= William Henry Merrill =

American electrical engineer

William Henry Merrill (December 29, 1868 – September 17, 1923) was an American electrical engineer who founded Underwriters Laboratories (UL) in 1894.

==Biography==
Merrill was born December 29, 1868, in Warsaw, New York. He was the son of William Henry Merrill Jr. (1840–1907), an editorial writer of the Boston Herald, and Flora Agnes Judd (1842–1880). He graduated from the Massachusetts Institute of Technology (MIT) in 1889. In 1897 he married Bessie A. Henderson (1872–1956); they had five children. He was a member of the Midday and University clubs of Chicago and of the Sigma Chi college fraternity.
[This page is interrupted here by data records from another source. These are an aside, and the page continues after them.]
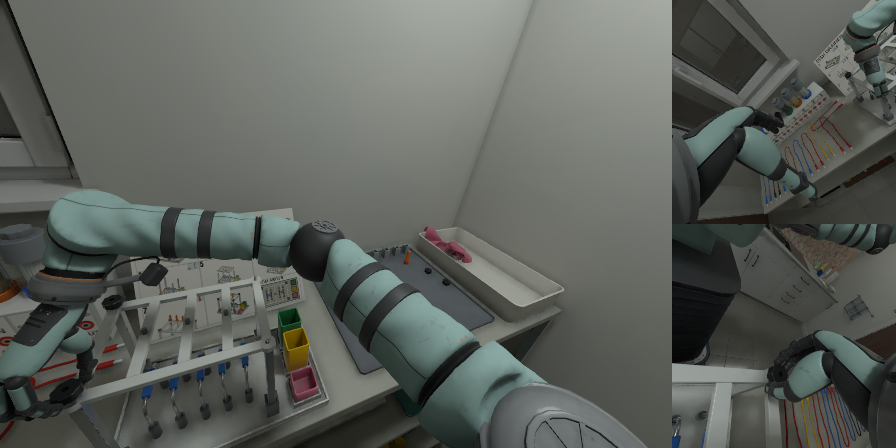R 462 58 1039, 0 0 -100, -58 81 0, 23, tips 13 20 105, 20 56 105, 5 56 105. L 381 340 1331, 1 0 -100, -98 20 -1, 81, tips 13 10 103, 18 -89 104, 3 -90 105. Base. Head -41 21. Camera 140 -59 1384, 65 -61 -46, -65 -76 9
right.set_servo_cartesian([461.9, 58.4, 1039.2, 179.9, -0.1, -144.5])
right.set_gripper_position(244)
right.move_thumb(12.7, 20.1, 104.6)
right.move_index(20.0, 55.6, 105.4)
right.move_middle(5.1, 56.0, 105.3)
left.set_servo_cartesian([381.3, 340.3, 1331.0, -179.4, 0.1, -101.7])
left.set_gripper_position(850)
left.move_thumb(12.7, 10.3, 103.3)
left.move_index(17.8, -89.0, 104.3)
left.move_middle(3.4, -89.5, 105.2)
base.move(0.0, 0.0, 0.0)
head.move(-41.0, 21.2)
He died on September 17, 1923, at the Presbyterian Hospital in Chicago, Illinois. His burial was held at the Merrill Plot at Warsaw Cemetery in Warsaw, Wyoming County, New York.

== Career ==
Merrill began his professional career as an electrical engineer in Boston, Massachusetts. In 1893, he was hired by insurers for the World's Columbian Exposition in Chicago to examine the safety of the electrical wiring in the Palace of Electricity. This experience led him to eventually found the Underwriter's Electrical Bureau in 1894, which later became Underwriters Laboratories in 1903. From 1903 to 1909, he was the Secretary and Treasurer of the National Fire Protection Association, becoming the President of the association from 1910 to 1912. In 1916 he became the first president of Underwriters Laboratories, which subsequently grew into an international safety consulting and certification company. In 1918 he was drafted for war service at $1 per year, serving as chairman of the fire prevention section of the war industries board.